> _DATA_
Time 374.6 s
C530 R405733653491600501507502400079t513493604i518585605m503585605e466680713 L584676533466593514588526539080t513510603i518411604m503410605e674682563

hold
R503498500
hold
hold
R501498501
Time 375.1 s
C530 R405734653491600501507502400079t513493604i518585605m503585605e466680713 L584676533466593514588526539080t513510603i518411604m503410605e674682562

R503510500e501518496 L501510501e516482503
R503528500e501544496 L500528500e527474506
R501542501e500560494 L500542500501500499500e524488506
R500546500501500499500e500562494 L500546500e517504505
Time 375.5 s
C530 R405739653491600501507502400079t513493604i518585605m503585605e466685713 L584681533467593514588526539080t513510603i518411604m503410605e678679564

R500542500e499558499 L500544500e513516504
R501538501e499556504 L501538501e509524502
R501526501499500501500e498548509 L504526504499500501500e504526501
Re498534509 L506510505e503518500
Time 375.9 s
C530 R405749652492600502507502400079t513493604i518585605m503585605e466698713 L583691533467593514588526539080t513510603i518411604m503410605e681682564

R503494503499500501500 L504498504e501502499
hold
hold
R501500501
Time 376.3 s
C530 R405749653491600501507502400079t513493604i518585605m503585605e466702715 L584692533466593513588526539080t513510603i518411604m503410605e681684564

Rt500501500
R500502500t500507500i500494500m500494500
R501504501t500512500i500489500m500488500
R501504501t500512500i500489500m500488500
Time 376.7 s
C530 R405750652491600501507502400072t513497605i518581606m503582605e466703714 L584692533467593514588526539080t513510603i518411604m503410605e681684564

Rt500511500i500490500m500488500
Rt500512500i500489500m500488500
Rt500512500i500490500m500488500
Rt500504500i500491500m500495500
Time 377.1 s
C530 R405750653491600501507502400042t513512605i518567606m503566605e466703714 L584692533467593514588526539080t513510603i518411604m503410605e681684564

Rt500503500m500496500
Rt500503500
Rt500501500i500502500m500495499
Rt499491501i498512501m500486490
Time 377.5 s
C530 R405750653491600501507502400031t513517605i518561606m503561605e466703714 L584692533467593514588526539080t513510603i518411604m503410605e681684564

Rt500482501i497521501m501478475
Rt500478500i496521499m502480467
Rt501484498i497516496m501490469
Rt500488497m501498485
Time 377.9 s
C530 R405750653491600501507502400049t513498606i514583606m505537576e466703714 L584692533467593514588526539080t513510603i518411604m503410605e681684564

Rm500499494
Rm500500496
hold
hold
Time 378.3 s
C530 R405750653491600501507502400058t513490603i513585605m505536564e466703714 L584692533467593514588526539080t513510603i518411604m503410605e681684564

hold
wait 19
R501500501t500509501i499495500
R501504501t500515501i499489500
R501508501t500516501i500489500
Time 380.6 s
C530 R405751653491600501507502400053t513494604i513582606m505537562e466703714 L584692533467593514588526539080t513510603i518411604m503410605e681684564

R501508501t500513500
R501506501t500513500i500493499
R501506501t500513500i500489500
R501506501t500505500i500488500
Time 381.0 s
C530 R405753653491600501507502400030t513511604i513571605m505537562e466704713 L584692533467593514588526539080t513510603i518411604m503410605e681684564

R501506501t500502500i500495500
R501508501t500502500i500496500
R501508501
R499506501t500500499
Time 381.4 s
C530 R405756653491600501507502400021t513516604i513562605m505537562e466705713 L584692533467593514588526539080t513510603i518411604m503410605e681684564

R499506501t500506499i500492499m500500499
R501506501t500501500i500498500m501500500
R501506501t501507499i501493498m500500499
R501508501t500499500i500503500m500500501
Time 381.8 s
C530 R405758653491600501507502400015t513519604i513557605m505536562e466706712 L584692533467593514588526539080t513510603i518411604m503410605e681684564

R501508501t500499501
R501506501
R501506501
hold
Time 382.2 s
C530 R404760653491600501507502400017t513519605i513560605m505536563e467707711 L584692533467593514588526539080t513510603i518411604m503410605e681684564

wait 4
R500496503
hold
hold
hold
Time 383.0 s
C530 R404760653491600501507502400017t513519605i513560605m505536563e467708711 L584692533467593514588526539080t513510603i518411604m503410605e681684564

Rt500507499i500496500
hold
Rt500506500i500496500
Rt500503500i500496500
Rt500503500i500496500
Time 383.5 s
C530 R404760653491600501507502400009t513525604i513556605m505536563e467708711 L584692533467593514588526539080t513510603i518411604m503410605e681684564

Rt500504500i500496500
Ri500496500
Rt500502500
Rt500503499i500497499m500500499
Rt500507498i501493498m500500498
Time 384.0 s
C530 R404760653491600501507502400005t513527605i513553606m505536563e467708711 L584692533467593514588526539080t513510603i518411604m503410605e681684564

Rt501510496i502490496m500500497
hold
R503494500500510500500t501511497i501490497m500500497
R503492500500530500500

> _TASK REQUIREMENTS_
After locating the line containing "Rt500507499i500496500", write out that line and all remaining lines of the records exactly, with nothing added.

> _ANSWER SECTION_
Rt500507499i500496500
hold
Rt500506500i500496500
Rt500503500i500496500
Rt500503500i500496500
Time 383.5 s
C530 R404760653491600501507502400009t513525604i513556605m505536563e467708711 L584692533467593514588526539080t513510603i518411604m503410605e681684564

Rt500504500i500496500
Ri500496500
Rt500502500
Rt500503499i500497499m500500499
Rt500507498i501493498m500500498
Time 384.0 s
C530 R404760653491600501507502400005t513527605i513553606m505536563e467708711 L584692533467593514588526539080t513510603i518411604m503410605e681684564

Rt501510496i502490496m500500497
hold
R503494500500510500500t501511497i501490497m500500497
R503492500500530500500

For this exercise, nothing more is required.